La gente no lee a Umbral como no juega al corro de la patata. Y los que lo leen no saben explicarlo porque quieren explicarlo desde el personaje: ese señor que parece un Larra o un Espronceda venido a menos, que se ha escapado del museo de cera y que no sobrevive, claro, en este mundo de siliconas, guasap y más catálogos de plásticos. Y así no.
Veamos: Día del libro. Madrid. Café Gijón. Hace cuatro o cinco años, charla sobre Francisco Umbral. Componentes de la mesa: María España, Ramoncín, Juan Luis Galiardo, Jorge Urrutia y algún periodista más.
Todos hablaban bien, apasionadamente sobre Umbral, pero el murciélago goyesco, gris y antipático,transfiguración fantasmal del escritor, sobrevolaba el café, todos los que estábamos allí teníamos los ríos de palabras de Umbral corriendo por nuestra vena lectora, y nadie sabía defenderlo, propagarlo, dar en herencia a las generaciones nuevas, difundir su manatial, se perdía el agua fresca de su puño y letra, el rumor de su surtidor, confundido con el sonido de las teclas violento y venenoso de su máquina de escribir, de su metralleta olivetti, se perdía en el páramo mediocre del complejo nuevo milenio, donde ya no encajaba entre el gran público, y se perdió en las brumas del pasado, las que se elevaban de los veladores del café Gijón, se perdió su figura estirada, elegante, pasada de modas, troquelada en ceniza de los ceniceros cuando se podía fumar y escribir en los cafés.
Y Ramoncín lo intentaba con su verbo fácil, su contundencia, sus reminiscencias de barrio bajo, su querencia por Umbral y lo umbralesco.
Y María España, lo recordaba con esa serenidad que tiene ella, con esa elegancia en estar sentada, en mirarnos a los ojos al hablar, un poco dudando al empezar a hablar, porque hay tanto que decir y que leer o releer y analizar del que se fue.

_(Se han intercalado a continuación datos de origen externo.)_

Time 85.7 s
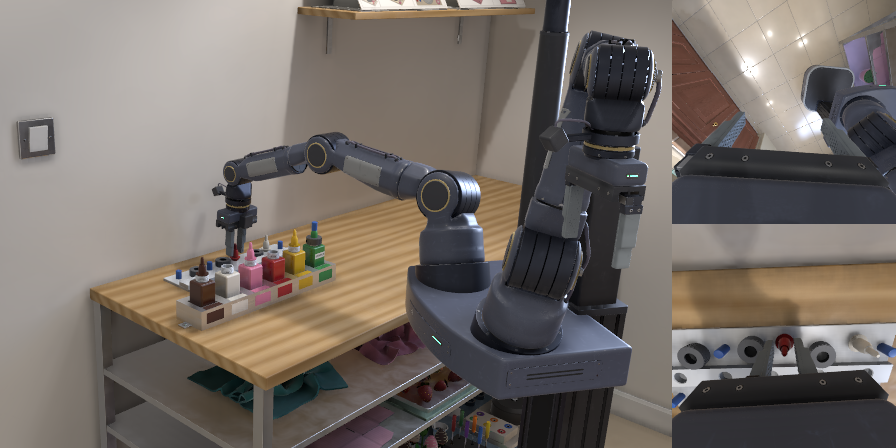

Juan Luis Galiardo parecía un gigante, entrando y saliendo del café, vino dos minutos llenó el café con su energía y su porte, su comicidad en serio de último de los últimos grandes actores (ah, no me acordaba y lo quería decir: si Bardem tiene un Oscar los Landa, Galiardo o Fernán-Gómez tenían que tener un saco), Juan Luis Galiardo, cuando se fue, pasó al lado nuestro y en sus ojos pequeños vimos irse una forma de entender la vida, el teatro, la pasión por estas cosas que no he vuelto a vislumbrar en nadie más.
Y entonces el periodista que hacía como de moderador de aquello, preguntó si teníamos alguna pregunta, y todos callamos como putas, bien porque muchos no lo habían leído y sólo estaban allí de paso del día del libro, bien porque los que lo habíamos leído no supimos hablar de Umbral, pero aquella tarde dentro del café Gijón entendí que era reflejo de lo que pasaba fuera: la gente no lee a Umbral como no juega a la gallinita ciega.
¿Nadie lo ve? Umbral bebe de lo mejor de nuestra lengua (más vale que aparque usted ese mamotreto que se va a leer este verano, y coja Los Alucinados, análisis de un siglo de nuestra lengua, sin ningún afán cataloguista sino con la mejor literatura, imaginación y honestidad), bebe de nuestros Valle-Inclán, De La Serna (Ramón), Darío, Juan Ramón Jiménez, Hierro y todos los demás, y hace un lenguaje propio, pero respetando la tradición del castellano, sin tenerle ningún respeto a la hoja en blanco, y creando criaturas nuevas y vivas, por eso sobrevivirá, y resurgirá el manantial del castellano umbraliano de las cenizas de su personaje troquelado, cuando se le dé importancia a lo que la tiene: sus libros. Nada menos.
Francisco Umbral es, básicamente, tres: uno, el hombre que sólo conoce su mujer. Dos, el señor que parece que se ha escapado del museo de cera, estirado y troquelado hoy en ceniza, y tres, el escritor que sólo se puede descubrir en sus libros, todo lo demás es un puñetero vídeo, "quiero hablar de mi libro", pequeñez estúpida al lado de esos cientos de páginas que nos legó generosamente, no se guardó nada, siempre al frente con la metralleta olivetti en alto, sublime sin interrupción.
Umbral escribía como un niño, sin perder su capacidad de asombro, por eso iba siempre de traje, para adultar los libros y que la gente los leyera, pero leer a Umbral es volver salir al recreo y escaparse, saltando la valla del colegio, y perderse de la mano de una amiga en la espesura de la arboleda que se ve allá al final del lienzo. La gente no lee a Umbral como no juega al escondite inglés, y se apunta al pádel o a aeróbic, y se compra la novela coñazo que compra todo el mundo, para no salirse del corsé social. Mediocridad que tiene su salvación en la valentía de volver a Umbral.
No hay que caer más en la confusión, métanse en sus lenguajes selváticos y laberínticos, caigan en su trampa mortal y rosa.